= Sandra Amelia Ceballos Obaya =

Cuban artist (born 1961)

Sandra Amelia Ceballos Obaya (born March 21, 1961, in Guantánamo, Cuba) is a Cuban artist.

==Exhibitions==

=== Individual ===
She has had many exhibitions, including:

- "Diálogo de Sandra y Manuel Vidal" in Galería L, Havana. (1985)
- "Special de Sandra y su marido" in Galería de Arte Domingo Ravenet. (1993)
- "La Expresión sicógena". and New Art from Cuba: Utopian Territories in Access Gallery, Vancouver, Canada. (1997)
- "Mansas porciones" in Espacio Aglutinador, Havana, Cuba. (1998)

===Collective===
She was part of many collective exhibitions, including:

- I Bienal de Pintura Jaume Guasch. Fundació Jaume Guasch, Barcelona, Spain (1984)
- VIII Bienal Iberoamericana de Arte Domecq. "América nuestro Continente". Instituto Cultural Domecq, Mexico, D.F. (1992)
- 1e Internationale Grafiek Biennale.

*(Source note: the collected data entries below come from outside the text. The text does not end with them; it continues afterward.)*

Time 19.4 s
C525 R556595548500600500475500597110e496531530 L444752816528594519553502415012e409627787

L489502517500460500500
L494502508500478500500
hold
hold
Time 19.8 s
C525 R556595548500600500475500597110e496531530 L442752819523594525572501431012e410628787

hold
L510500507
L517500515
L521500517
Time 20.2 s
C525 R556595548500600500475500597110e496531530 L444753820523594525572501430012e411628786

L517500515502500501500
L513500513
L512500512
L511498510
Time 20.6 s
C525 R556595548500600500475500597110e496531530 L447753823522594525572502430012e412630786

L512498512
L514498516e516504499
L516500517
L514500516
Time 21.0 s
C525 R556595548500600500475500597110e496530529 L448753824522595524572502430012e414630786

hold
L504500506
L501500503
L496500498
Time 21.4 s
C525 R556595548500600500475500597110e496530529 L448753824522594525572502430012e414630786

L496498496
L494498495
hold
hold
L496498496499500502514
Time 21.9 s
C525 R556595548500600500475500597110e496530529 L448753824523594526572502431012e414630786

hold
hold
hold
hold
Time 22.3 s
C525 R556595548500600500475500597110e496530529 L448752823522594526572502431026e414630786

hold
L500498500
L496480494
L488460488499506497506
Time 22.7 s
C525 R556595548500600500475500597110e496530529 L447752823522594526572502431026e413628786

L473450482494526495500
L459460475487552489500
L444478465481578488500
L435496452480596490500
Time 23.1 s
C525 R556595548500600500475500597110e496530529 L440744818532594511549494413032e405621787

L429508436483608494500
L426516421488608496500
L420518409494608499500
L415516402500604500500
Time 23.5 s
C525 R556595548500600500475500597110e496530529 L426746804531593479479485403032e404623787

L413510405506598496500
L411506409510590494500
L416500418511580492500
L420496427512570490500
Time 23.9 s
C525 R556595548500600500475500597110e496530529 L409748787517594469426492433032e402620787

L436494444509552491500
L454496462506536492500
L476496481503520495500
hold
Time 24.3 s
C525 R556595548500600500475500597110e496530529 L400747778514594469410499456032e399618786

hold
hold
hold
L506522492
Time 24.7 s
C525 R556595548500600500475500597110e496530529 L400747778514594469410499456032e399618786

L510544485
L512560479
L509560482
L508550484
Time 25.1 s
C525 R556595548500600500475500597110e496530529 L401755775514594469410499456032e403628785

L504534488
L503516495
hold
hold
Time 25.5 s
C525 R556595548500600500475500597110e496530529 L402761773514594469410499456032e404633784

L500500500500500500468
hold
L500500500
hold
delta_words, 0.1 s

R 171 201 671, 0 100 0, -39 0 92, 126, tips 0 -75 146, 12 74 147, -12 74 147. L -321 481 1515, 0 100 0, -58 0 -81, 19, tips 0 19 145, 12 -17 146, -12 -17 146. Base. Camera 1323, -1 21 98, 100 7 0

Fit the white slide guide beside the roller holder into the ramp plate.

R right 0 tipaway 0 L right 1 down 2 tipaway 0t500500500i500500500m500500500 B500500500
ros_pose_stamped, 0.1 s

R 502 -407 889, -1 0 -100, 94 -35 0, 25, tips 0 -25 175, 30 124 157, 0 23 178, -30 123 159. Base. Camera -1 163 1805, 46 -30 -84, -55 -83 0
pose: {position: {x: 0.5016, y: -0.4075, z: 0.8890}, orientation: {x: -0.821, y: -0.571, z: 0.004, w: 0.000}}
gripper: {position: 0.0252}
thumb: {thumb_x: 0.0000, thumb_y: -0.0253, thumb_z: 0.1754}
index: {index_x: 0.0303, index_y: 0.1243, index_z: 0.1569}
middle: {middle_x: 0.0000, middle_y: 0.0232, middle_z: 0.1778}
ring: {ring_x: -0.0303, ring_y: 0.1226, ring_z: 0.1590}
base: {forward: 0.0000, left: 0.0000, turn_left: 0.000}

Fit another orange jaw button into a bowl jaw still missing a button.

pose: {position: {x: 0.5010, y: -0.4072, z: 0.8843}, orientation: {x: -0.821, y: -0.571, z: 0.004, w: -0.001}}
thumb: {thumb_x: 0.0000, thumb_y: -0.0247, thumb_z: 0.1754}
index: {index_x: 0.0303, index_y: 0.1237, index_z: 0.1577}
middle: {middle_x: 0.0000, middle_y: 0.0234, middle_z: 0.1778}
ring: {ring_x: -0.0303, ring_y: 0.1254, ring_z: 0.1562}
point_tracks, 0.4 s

Maastricht Exhibition and Congress Centre (MECC), Maastricht, Holland (1993)
- "Una brecha entre el cielo y la tierra". fifth Bienal de La Habana. Centro Provincial de Artes Plásticas y Diseño, Havana, Cuba (1994)
- V Bienal Internacional de Pintura de Cuenca. Museo Municipal de Arte Moderno, Cuenca, Ecuador, (1996)

==Recognition==
She has been granted many awards. Among them are:

- Mention of Painting. Salón Playa ’85, Galería de Arte Servando Cabrera Moreno, Havana. (1985)
- First Prize. Premio Nacional Anual de Pintura Contemporánea Juan Francisco Elso, Museo Nacional de Bellas Artes, Havana, Cuba.(1995)
- 1990s Art from Cuba: A National Residency and Exhibition Program. Art in General and Longwood Art Project/Bronx Council on the Arts, New York City. (1997)
- Title Residence in the Design and Films Institute, Switzerland. (1998)

==Collections==
Her works can be found in collections such as:
- The Center for Cuban Studies, New York City.
- The Museo de Arte Moderno, Michoacán, Morelia, Mexico.
- The Museo Nacional de Bellas Artes, Havana, Cuba, and in
- The Museo Universitario del Chopo, México, D.F., Mexico.